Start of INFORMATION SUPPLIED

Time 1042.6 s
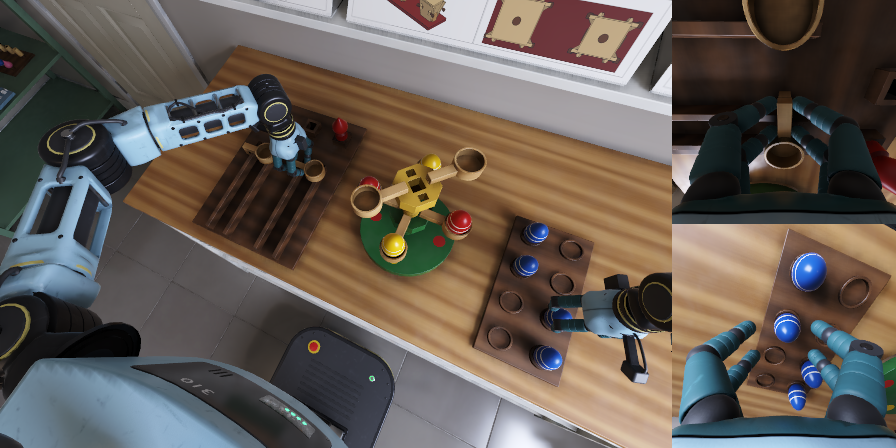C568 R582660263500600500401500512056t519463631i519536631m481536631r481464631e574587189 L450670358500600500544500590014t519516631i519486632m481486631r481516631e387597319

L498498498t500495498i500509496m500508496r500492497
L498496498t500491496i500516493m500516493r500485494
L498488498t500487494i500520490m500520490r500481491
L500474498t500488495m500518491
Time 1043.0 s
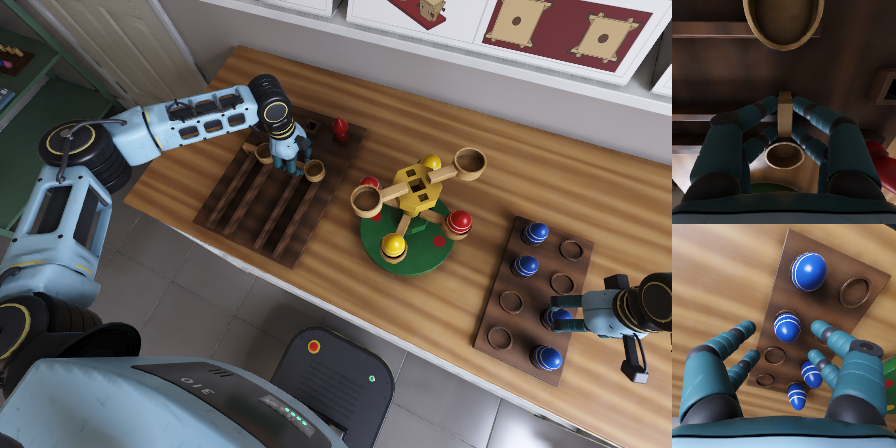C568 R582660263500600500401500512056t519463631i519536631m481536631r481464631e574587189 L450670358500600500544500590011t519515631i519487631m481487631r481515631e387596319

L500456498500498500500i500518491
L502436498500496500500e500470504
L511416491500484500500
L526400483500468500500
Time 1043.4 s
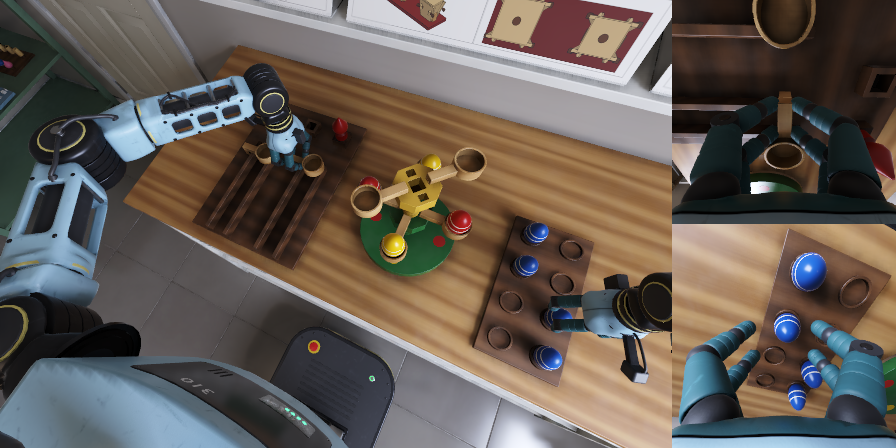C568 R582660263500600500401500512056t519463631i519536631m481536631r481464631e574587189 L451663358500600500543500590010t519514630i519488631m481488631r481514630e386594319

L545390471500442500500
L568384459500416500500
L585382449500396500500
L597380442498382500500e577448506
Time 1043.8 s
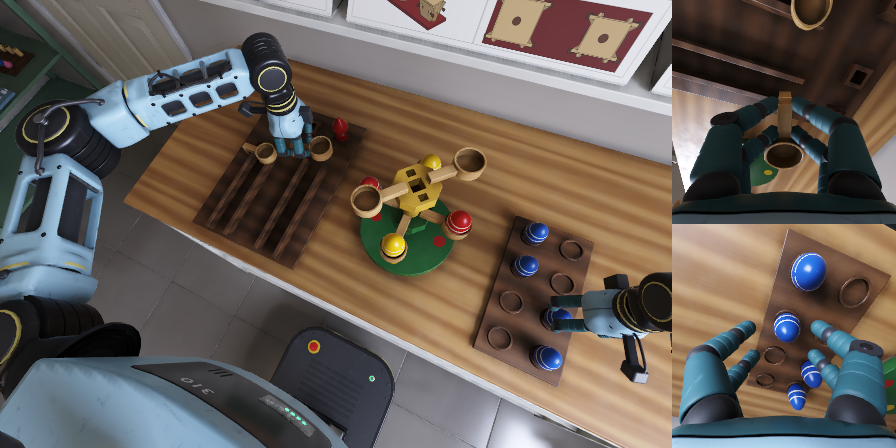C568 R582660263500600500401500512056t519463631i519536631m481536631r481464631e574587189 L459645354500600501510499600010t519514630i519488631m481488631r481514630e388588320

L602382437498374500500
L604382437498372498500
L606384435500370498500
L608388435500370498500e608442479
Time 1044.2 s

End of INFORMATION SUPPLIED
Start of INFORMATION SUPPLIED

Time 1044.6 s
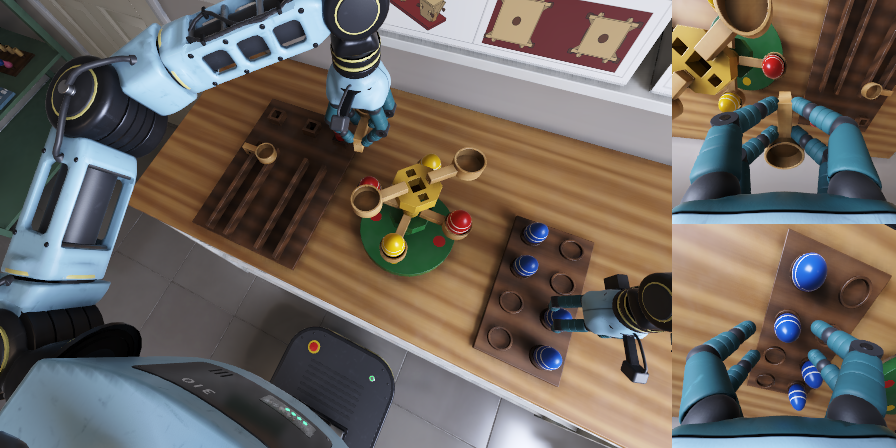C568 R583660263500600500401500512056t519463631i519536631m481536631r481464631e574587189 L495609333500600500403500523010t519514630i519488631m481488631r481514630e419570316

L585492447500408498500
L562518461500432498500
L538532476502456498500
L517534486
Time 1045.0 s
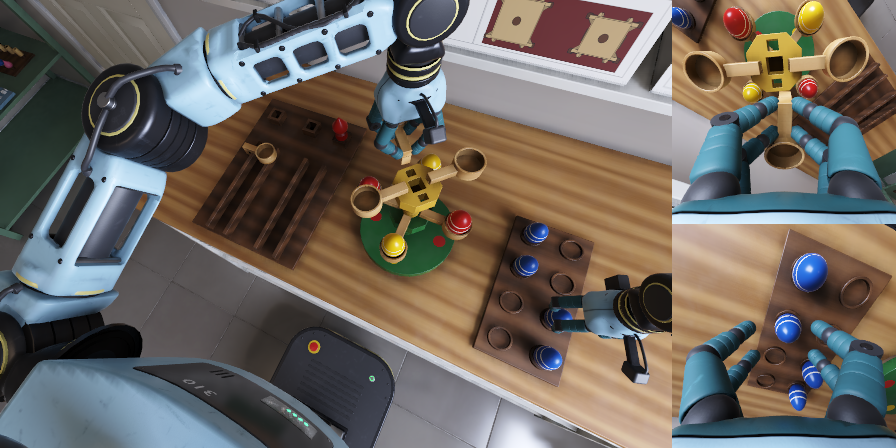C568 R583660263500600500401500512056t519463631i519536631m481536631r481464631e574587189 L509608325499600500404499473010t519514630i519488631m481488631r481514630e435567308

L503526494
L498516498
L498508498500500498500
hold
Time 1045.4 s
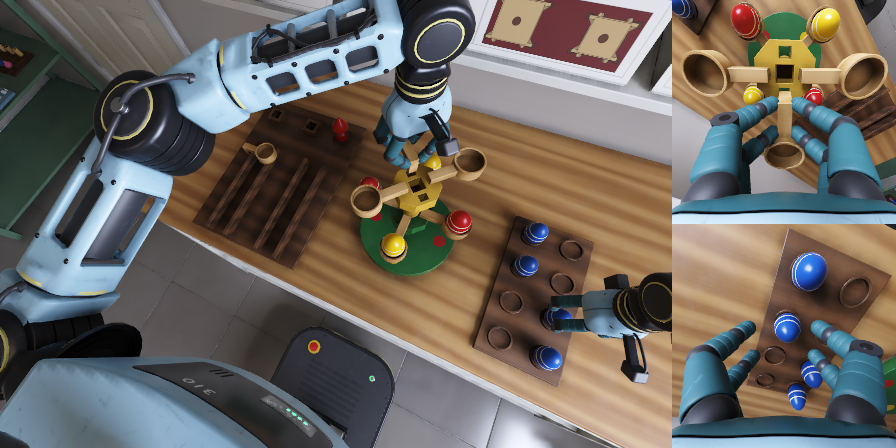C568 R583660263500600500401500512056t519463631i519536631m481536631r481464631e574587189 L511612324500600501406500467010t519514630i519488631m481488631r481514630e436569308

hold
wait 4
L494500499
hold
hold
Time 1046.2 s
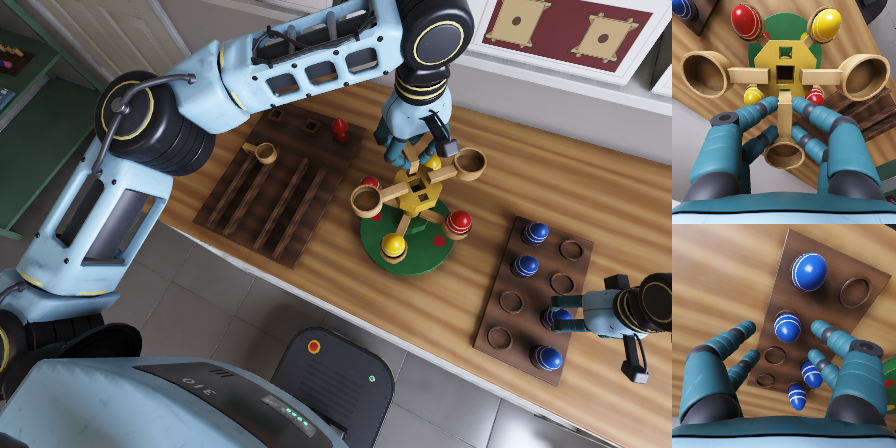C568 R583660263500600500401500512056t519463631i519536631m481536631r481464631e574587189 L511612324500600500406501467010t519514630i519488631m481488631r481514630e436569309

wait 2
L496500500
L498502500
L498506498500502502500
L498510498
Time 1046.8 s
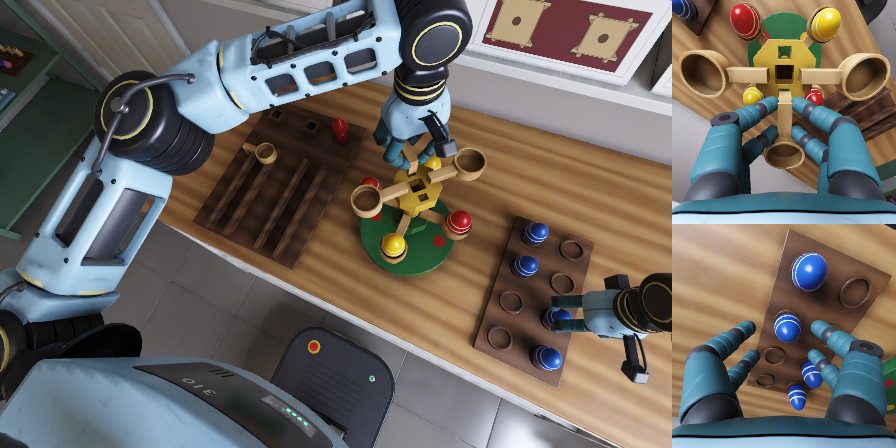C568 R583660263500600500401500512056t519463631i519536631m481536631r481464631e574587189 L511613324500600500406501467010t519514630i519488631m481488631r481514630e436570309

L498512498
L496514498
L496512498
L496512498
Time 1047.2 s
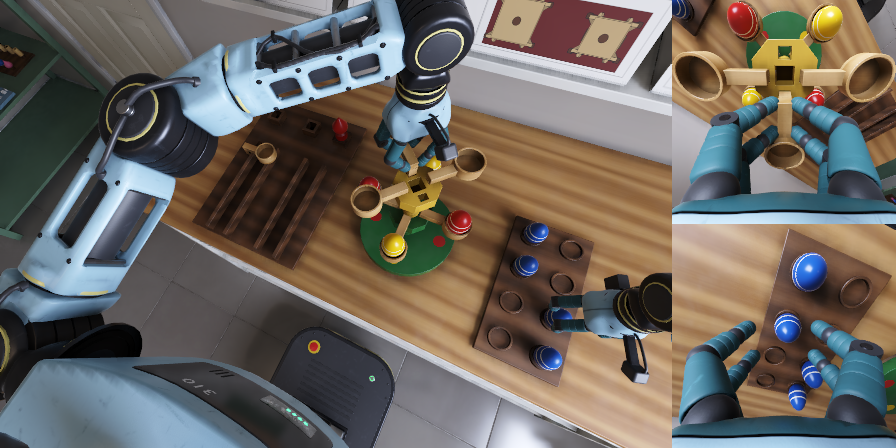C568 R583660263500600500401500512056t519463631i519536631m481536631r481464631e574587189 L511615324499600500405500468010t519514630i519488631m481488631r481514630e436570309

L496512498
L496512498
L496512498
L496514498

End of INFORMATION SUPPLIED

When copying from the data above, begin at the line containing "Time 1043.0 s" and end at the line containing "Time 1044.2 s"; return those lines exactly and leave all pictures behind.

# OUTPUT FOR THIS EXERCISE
Time 1043.0 s
C568 R582660263500600500401500512056t519463631i519536631m481536631r481464631e574587189 L450670358500600500544500590011t519515631i519487631m481487631r481515631e387596319

L500456498500498500500i500518491
L502436498500496500500e500470504
L511416491500484500500
L526400483500468500500
Time 1043.4 s
C568 R582660263500600500401500512056t519463631i519536631m481536631r481464631e574587189 L451663358500600500543500590010t519514630i519488631m481488631r481514630e386594319

L545390471500442500500
L568384459500416500500
L585382449500396500500
L597380442498382500500e577448506
Time 1043.8 s
C568 R582660263500600500401500512056t519463631i519536631m481536631r481464631e574587189 L459645354500600501510499600010t519514630i519488631m481488631r481514630e388588320

L602382437498374500500
L604382437498372498500
L606384435500370498500
L608388435500370498500e608442479
Time 1044.2 s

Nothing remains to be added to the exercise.